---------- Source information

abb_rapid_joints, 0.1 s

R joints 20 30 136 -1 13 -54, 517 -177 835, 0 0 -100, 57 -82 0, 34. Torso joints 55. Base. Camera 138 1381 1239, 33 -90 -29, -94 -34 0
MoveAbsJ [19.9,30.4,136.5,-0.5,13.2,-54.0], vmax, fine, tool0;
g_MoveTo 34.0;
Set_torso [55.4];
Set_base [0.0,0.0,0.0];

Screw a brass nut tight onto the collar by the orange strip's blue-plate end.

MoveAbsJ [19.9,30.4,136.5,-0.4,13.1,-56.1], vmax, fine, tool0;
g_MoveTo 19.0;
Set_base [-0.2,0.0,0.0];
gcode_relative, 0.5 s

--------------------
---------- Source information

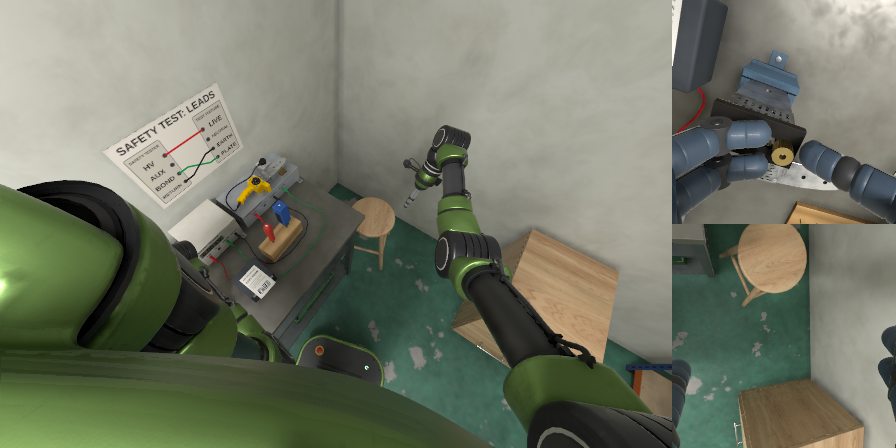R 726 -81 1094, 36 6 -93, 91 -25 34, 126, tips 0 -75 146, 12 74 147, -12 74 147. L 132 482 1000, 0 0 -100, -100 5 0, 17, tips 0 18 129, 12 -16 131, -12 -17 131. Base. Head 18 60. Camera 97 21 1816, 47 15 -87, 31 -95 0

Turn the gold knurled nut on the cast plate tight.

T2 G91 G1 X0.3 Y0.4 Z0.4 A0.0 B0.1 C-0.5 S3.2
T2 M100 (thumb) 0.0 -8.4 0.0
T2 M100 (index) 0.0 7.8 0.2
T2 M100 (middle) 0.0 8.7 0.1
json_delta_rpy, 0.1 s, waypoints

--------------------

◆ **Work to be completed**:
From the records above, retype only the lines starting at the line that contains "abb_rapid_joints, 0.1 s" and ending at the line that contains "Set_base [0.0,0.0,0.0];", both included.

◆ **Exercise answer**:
abb_rapid_joints, 0.1 s

R joints 20 30 136 -1 13 -54, 517 -177 835, 0 0 -100, 57 -82 0, 34. Torso joints 55. Base. Camera 138 1381 1239, 33 -90 -29, -94 -34 0
MoveAbsJ [19.9,30.4,136.5,-0.5,13.2,-54.0], vmax, fine, tool0;
g_MoveTo 34.0;
Set_torso [55.4];
Set_base [0.0,0.0,0.0];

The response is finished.